Jan Egeland blamed what he called a “bureaucratic, military, politicized quagmire” that “violated all humanitarian principles” for the obstruction.
In March, Israel introduced new registration procedures for aid groups working in Gaza, citing security reasons. It asked them to provide a list of local Palestinian staff.
However, aid groups say donor countries’ data protection laws prevent them from handing over such information.

Many items, including tent poles, are also classified by Israel as “dual use,” meaning they have both military and civilian purposes and their entry is prohibited or severely restricted.
Cogat, the Israeli defense agency that controls the border crossing, told the BBC that “over the past few months” it had coordinated “nearly 190,000 tents and tarps directly into Gaza residents”.
“Under the terms of the ceasefire agreement,” the statement said, “hundreds of trucks carrying food, water, fuel, natural gas, medicines, medical equipment, tents and shelter supplies are allowed to enter the Gaza Strip every day, in coordination with the United Nations, international organizations, donor countries and the private sector.”
“We call on international organizations to coordinate additional tents and tarpaulins and other winter humanitarian responses,” Kogat wrote on X on Sunday.
The company said it was working with the new US-led Civil-Military Coordination Center (CMCC) in southern Israel and other international partners to plan “a targeted humanitarian response for the coming winter.”
International aid groups hope that the China Military Coordination Commission (CMCC) will oversee the implementation of President Trump’s 20-point Gaza peace plan and help ease restrictions on its work.
As a meeting of foreign donors on the reconstruction of the Palestinian territories is expected to take place in Egypt soon, they say basic housing supplies must be allowed in while long-term plans are drawn up.
“What if all these countries came together in Cairo to discuss long-term reconstruction for Palestinians who desperately need aid if they die before the high-rise buildings are rebuilt,” said Egeland, a former U.N. emergency relief coordinator.
“They need a tent today, they don’t need a commitment to build a waterfront building in five years.”

Palestinians told the BBC that many tents brought in by international agencies and Gulf donors were stolen and sold on Gaza’s black market.
Prices have fallen to around $900-$1,000 from around $2,700 (€2,330; £2,050) before the ceasefire, as supply increased slightly, they said.
There have been calls for the international community to help distribute more shelters more equitably.
“I hope everyone will join us in ending this crisis we are going through,” said Alaa al-Dirghali of Khan Younis. “These tents have been in the sun for two years and in the rain for two years, but they can’t withstand this downpour.”
“To this moment, people are rebuilding these broken tents because they have no other choice.
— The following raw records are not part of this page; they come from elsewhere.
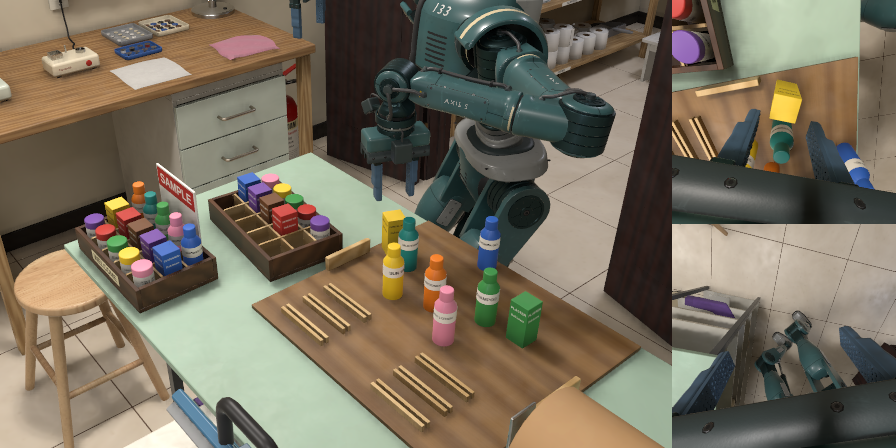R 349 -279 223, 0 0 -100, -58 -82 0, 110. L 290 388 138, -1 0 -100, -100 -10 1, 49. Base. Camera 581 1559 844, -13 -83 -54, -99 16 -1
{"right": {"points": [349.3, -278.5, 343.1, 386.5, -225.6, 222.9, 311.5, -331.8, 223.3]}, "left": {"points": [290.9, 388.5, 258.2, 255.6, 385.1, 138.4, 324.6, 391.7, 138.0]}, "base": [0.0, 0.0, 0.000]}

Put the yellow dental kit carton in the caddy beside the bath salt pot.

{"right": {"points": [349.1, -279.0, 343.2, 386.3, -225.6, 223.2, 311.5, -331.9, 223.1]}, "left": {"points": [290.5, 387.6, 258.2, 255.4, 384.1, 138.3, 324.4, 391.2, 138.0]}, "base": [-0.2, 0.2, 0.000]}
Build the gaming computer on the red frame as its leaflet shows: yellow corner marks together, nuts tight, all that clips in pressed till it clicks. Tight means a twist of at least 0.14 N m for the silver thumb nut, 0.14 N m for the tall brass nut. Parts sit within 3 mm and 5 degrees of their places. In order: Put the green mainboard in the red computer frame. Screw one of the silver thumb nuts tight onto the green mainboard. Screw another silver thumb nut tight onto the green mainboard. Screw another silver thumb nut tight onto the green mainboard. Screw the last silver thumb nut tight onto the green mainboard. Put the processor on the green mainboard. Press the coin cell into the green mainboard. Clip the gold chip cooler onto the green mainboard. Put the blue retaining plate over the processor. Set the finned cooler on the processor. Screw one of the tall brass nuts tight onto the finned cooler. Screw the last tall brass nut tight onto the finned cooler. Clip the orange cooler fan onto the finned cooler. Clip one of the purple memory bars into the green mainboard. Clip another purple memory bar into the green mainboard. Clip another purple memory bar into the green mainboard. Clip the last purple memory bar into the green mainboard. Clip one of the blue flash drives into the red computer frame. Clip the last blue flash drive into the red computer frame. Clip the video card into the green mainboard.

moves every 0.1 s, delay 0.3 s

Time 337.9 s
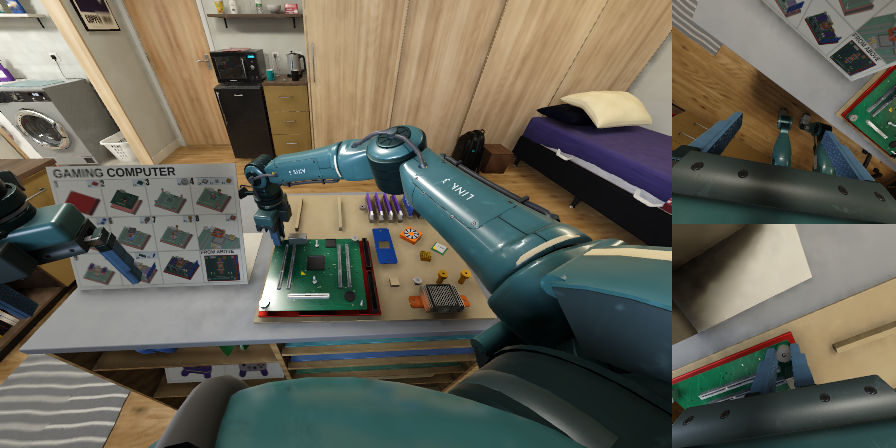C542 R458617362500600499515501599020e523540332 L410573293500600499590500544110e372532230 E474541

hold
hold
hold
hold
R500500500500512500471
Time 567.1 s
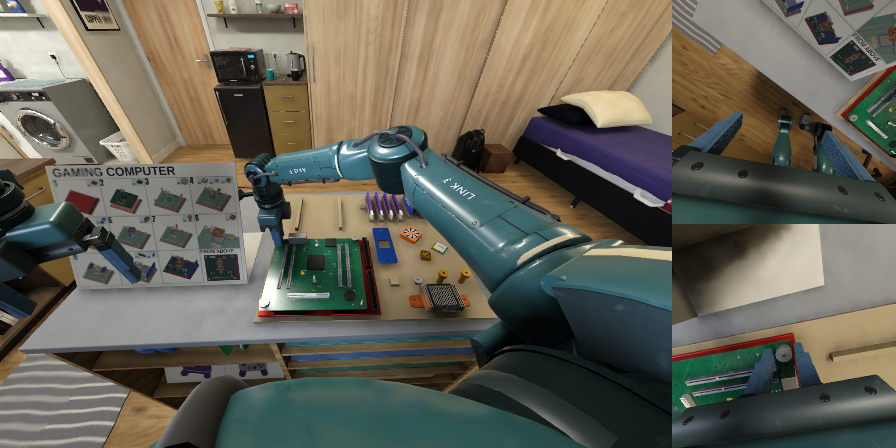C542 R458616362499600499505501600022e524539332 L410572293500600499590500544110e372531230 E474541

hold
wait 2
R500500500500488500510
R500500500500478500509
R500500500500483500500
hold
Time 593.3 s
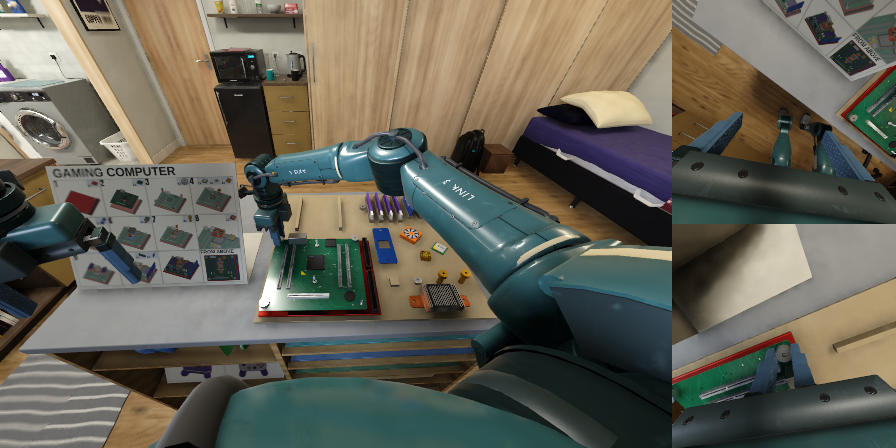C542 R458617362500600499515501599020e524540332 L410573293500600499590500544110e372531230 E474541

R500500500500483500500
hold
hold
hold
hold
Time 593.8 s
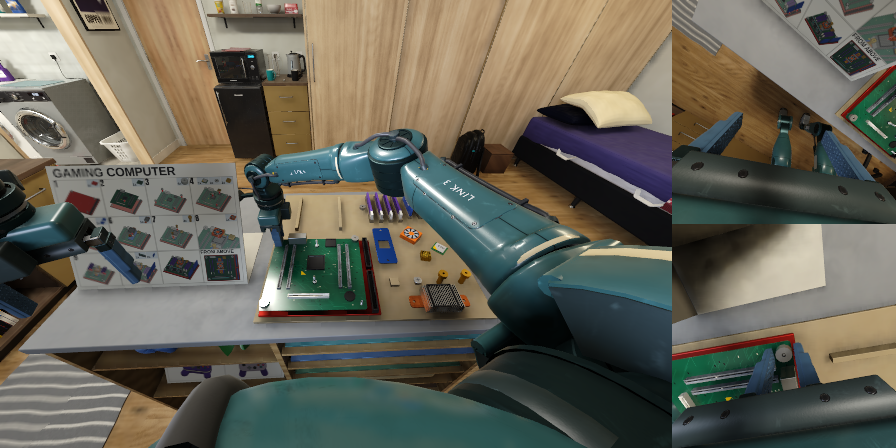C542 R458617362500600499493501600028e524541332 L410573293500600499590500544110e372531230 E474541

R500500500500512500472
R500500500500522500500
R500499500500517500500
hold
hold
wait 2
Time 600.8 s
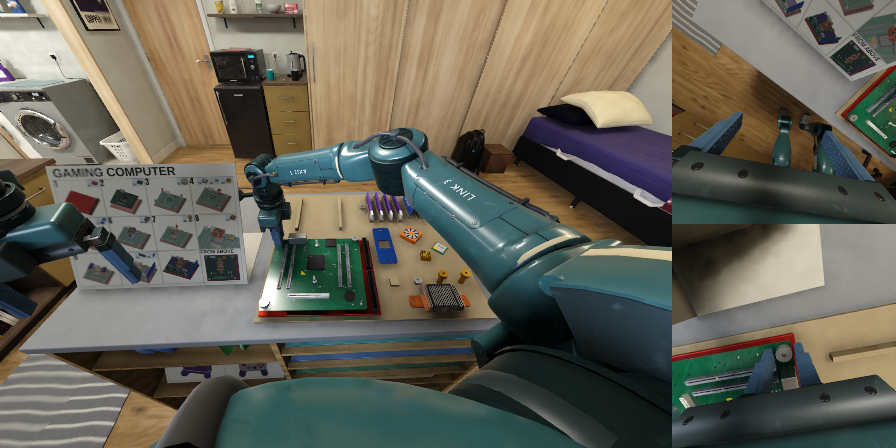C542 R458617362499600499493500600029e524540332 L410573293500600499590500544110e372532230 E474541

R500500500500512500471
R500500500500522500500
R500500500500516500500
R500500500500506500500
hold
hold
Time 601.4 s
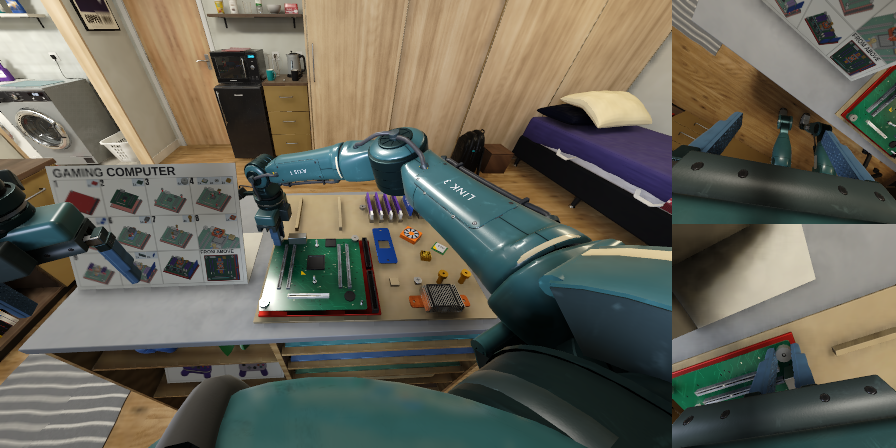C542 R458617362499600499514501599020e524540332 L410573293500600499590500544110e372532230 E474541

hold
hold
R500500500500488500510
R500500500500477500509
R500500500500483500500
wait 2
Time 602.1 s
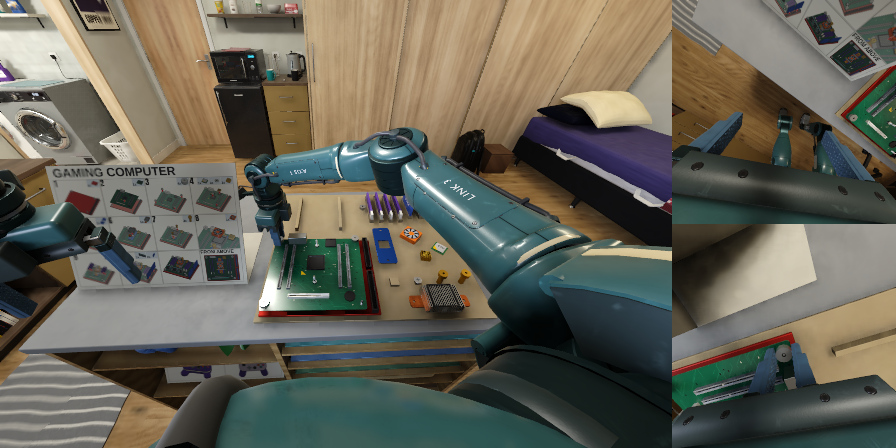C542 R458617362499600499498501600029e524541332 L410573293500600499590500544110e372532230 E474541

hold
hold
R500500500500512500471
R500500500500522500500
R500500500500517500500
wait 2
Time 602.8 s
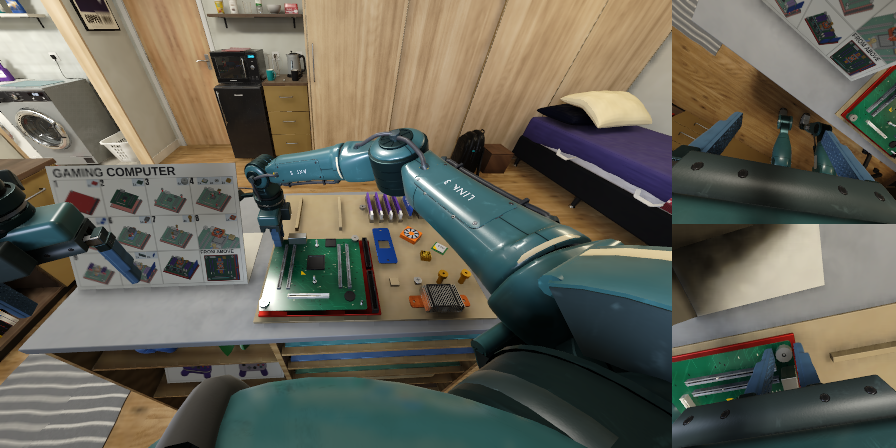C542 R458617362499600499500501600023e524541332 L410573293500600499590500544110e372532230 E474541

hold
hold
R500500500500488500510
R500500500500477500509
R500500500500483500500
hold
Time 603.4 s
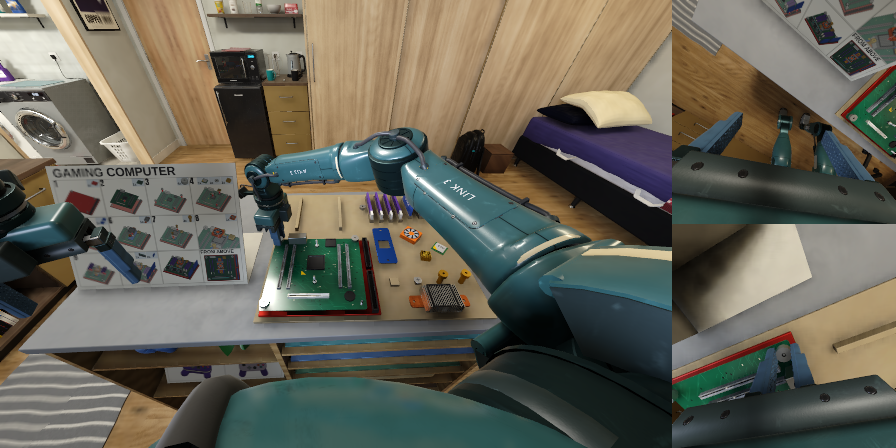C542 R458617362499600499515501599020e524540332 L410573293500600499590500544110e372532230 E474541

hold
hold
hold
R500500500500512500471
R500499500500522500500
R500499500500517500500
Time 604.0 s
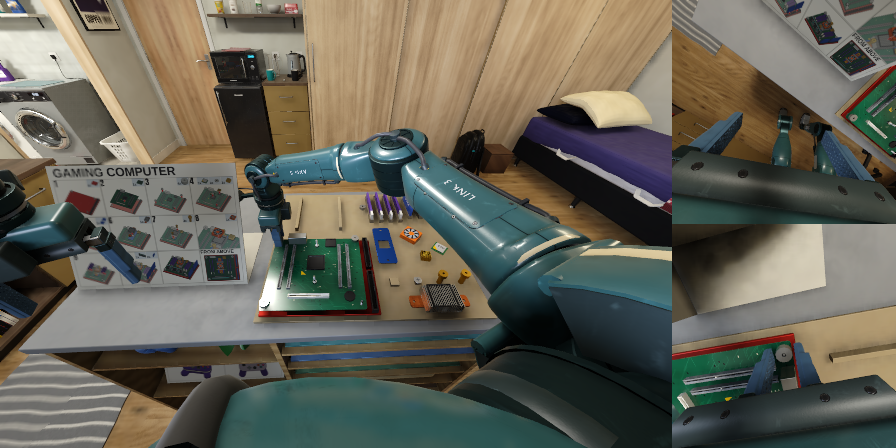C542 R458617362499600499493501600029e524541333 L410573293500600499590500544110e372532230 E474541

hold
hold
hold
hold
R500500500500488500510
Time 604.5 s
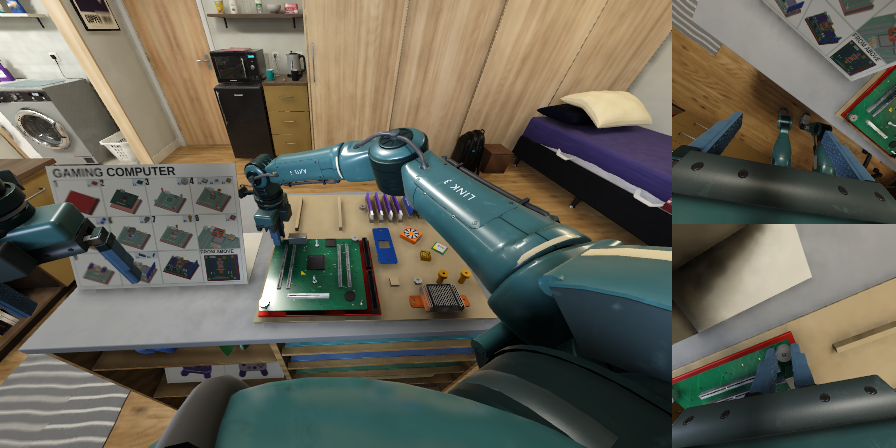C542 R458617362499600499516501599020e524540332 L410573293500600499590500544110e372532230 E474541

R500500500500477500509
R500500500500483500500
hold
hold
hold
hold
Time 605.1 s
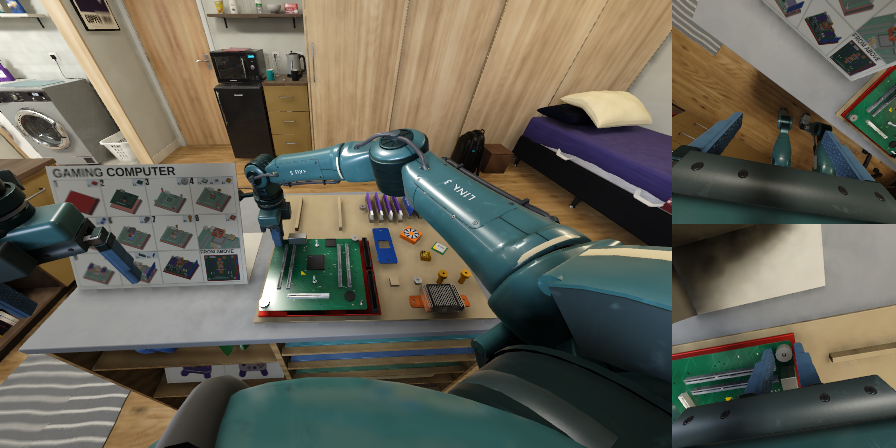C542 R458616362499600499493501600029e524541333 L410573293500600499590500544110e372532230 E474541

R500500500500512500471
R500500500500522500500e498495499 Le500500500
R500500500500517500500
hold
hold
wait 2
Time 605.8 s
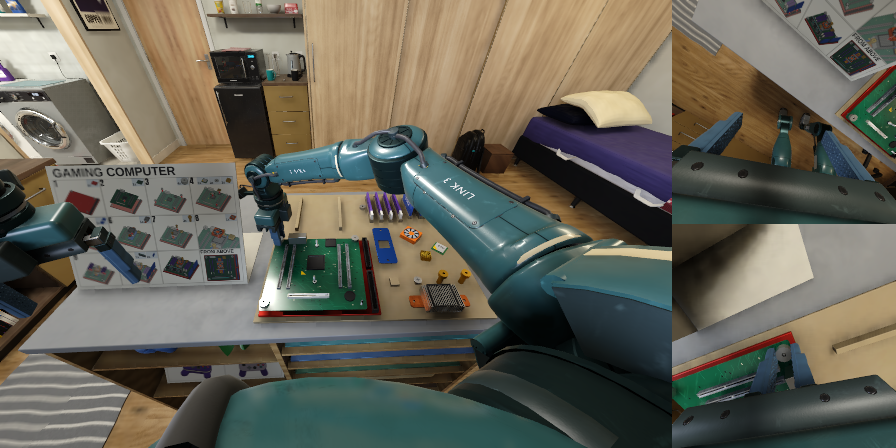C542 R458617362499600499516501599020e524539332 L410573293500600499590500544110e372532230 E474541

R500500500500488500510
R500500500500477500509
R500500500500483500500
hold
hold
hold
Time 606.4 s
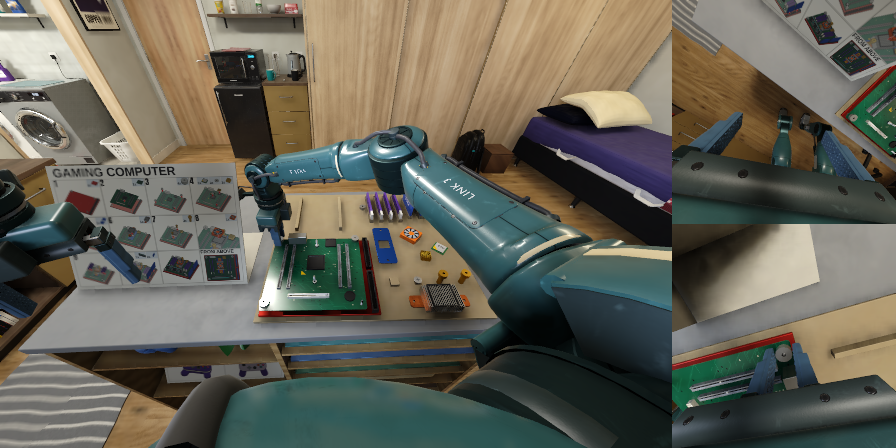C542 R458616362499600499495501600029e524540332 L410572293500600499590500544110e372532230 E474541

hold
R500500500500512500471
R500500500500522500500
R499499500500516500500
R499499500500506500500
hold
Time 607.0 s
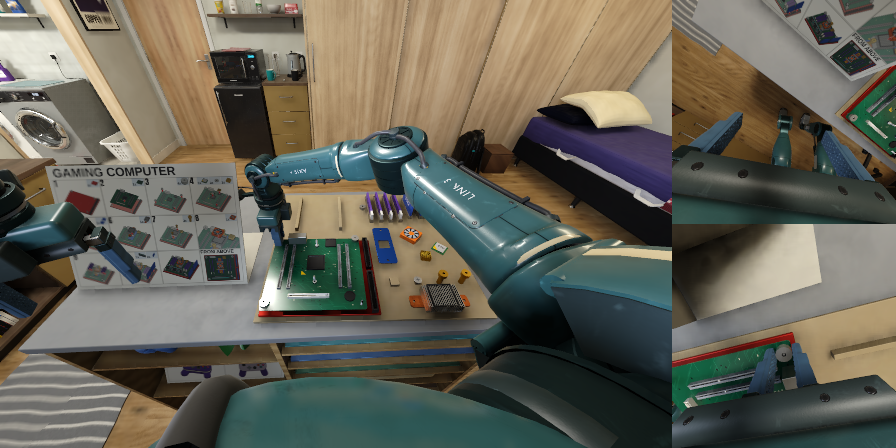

I pray to God that those responsible for distributing the tents will give them to the people who really need them. They were stolen and sold to people at very high prices.”

In Gaza City, Rami Deif Allah, displaced from Beit Hanoun, and his elderly mother and children dried their soggy mattresses in the weak sunlight.
He said a relative gave him a waterproof tent, but it remained flooded.
“We evacuated about 11 times and there was no safe place, so we hid in these simple tents, but it was all in vain. When it rained, they couldn’t protect us,” he said. “The water covered us from top to bottom.”
Like all Gazans, Rami yearns for a permanent home.
“We pray that this war will come to a complete end and that everyone can return home,” he continued. “Even if our houses don’t stand, we will rebuild them with our sweat and blood. This situation of living on the streets is unbearable.”